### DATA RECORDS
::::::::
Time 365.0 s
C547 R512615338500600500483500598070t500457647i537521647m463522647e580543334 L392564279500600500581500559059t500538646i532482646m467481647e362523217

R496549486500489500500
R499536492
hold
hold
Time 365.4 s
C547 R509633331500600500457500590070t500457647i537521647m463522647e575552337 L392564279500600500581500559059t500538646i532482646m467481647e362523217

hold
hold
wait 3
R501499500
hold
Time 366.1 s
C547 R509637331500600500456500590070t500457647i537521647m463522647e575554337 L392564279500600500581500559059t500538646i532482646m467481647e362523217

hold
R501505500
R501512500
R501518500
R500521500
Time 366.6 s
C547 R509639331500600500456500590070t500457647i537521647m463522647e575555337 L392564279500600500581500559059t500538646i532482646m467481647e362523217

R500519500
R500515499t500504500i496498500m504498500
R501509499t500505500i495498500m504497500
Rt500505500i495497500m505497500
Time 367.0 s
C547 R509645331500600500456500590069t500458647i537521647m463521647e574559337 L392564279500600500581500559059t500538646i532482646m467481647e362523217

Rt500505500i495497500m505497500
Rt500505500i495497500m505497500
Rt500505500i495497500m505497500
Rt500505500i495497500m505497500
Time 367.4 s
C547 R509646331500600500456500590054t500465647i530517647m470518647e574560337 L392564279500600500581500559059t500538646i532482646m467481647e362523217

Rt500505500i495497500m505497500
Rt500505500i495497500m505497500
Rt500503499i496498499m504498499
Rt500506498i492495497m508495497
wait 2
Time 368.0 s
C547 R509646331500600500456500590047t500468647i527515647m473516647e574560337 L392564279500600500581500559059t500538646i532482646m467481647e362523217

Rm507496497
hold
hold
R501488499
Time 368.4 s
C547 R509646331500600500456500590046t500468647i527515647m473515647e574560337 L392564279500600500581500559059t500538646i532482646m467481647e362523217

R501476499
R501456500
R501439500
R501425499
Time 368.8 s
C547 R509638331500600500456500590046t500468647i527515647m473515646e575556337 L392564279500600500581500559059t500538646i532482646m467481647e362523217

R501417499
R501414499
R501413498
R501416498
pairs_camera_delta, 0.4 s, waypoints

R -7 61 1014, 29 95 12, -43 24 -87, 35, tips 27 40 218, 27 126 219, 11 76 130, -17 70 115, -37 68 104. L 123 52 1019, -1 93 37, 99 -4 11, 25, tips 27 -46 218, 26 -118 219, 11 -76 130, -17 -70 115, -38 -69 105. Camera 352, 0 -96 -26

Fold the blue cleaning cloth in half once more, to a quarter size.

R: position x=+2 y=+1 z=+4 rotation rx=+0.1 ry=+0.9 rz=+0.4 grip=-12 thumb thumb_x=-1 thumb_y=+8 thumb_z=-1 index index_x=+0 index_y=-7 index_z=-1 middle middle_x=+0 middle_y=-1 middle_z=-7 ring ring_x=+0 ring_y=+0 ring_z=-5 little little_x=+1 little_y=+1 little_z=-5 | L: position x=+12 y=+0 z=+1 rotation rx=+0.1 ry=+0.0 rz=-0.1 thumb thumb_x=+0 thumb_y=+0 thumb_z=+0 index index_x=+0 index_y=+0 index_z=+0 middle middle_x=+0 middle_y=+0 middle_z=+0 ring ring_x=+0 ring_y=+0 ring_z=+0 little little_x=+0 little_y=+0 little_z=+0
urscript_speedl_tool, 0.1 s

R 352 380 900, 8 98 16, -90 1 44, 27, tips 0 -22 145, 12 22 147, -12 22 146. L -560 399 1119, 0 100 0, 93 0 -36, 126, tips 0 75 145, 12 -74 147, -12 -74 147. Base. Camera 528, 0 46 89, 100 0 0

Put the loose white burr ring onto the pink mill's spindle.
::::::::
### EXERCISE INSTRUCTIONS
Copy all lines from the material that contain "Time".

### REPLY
Time 365.0 s
Time 365.4 s
Time 366.1 s
Time 366.6 s
Time 367.0 s
Time 367.4 s
Time 368.0 s
Time 368.4 s
Time 368.8 s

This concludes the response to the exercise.